20 Minutes – Procès pour proxénétisme à Paris: «Ce n’est plus de la prostitution. C’est du braconnage!», lâchent les parents d’une victime
Au beau milieu d’une lecture un peu monotone, la présidente de la 15e chambre du tribunal correctionnel de Paris s’arrête brusquement sur le mot « collège ». Pour elle, il est nécessaire d’insister. « Quand je dis que certains des prévenus allaient chercher cette jeune fille au « collège », cela veut bien dire qu’elle avait l’âge d’être « collégienne »… », reprend-elle.
Les douze jeunes hommes d’à peine 20 ans qui lui font face baissent alors les yeux.Comme s’ils venaient de se rendre compte qu’ils comparaissent, depuis ce lundi, pour« proxénétisme aggravé » au préjudice de quatorze jeunes filles, dont huit mineures. T-shirt tape-à-l’œil et barbe soignée, le premier à venir à la barre commence d’ailleurs par reconnaître les faits. De façon un peu maladroite. Racontant comment les adolescentes « travaillent », « bossent » ou « font des clients », il se fait reprendre un peu sèchement par la juge. « Non, on va arrêter ça. Elles ne travaillaient pas ! Elles se prostituaient ! »
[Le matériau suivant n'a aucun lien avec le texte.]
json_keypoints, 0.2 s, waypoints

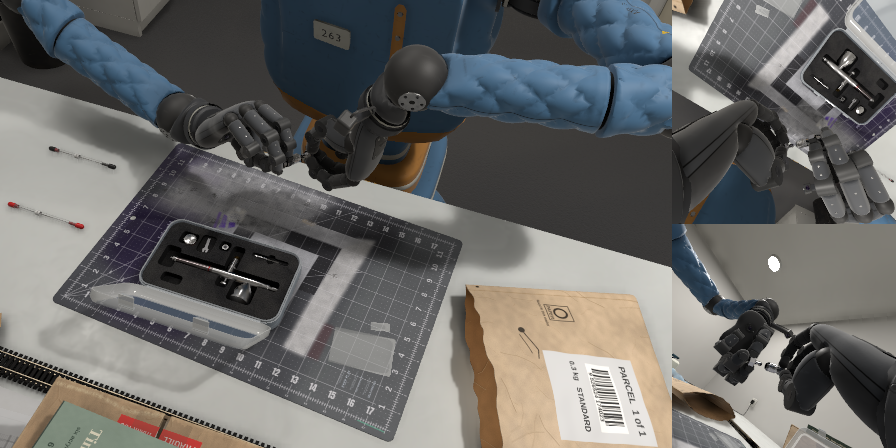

«Des jeunes femmes consentantes, voire désireuses de faire ça…»
Ce n’est pas une question de vocabulaire. Plutôt l’illustration d’un phénomène de société qui inquiète de plus en plus les autorités. « Ces jeunes filles ne se considèrent pas comme des prostituées. Au départ, elles se présentent comme des « escorts », déplore Vanina Meplain, avocate de l’association Équipes d’action contre la proxénétisme (EACP), partie civile dans la procédure. Pour elles, c’est un moyen de s’acheter le dernier sac à la mode ou une paire de Louboutin. »
Avocat de l’un des prévenus, Sahand Saber ose même aller encore plus loin. « Ces jeunes femmes sont consentantes, voire désireuses de faire ça. Quand on voit que Zahia est devenue une égérie de mode après avoir fait la Une des journaux pour s’être prostituée, cela montre à quel point notre système de valeurs s’effondre… »
Les proxénètes se cachaient à proximité des chambres
Sauf qu’il s’agit bien de prostitution au final. Alpaguées via les réseaux sociaux -Instagram notamment- ou à la sortie du collège ou du lycée où on leur promet « beaucoup d’argent rapidement », les jeunes filles se retrouvent à enchaîner cinq à dix passes par jour dans des hôtels de la banlieue parisienne ou des appartements loués sur Airbnb pour l’occasion.
L’instruction a révélé un système bien rodé selon lequel les prévenus « testaient les performances sexuelles » des jeunes filles puis, les prenaient en photo en sous-vêtements avant de mettre en ligne des annonces sur les sites spécialisés tels que Vivastreet. Ils leur fournissaient un téléphone pour répondre aux appels et des préservatifs. Et allaient se cacher aux abords de la chambre afin d’être sûr de récupérer le montant de la passe.
Aux policiers, l’une des jeunes filles a raconté avoir fondu en larmes le premier soir après le troisième client. Avant d’être consolée par deux « copines » qui lui ont rappelé « l’argent facile ». Sauf qu’au fil du temps, les proxénètes se sont montrés de plus en plus gourmands. « Et les filles ont commencé à sombrer », poursuit Vanina Meplain. L’une d’entre elles s’est confiée à la mère d’une amie avant de se décider à « affronter le regard de sa propre mère » qui l’a alors envoyée au commissariat déposer plainte.
Aucune des filles ne souhaite venir témoigner
Aujourd’hui, toutes ces jeunes filles sont les grandes absentes de ce procès. Aucune d’entre elles ne souhaite témoigner pour l’instant. « Par honte mais aussi par peur des représailles », poursuite Vanina Meplain. Car si les prévenus ont été mis hors d’état de nuire, d’autres semblent avoir déjà pris le relais.
Complètement perdus dans le prétoire, les parents d’une jeune fille confiaient, en larmes, ne pas savoir comment aider leur fille aujourd’hui à s’en sortir. « Ce n’est plus de la prostitution. C’est du braconnage ! » Le procès doit se poursuivre jusqu’au 3 juillet. Les prévenus encourent une peine de dix ans de prison.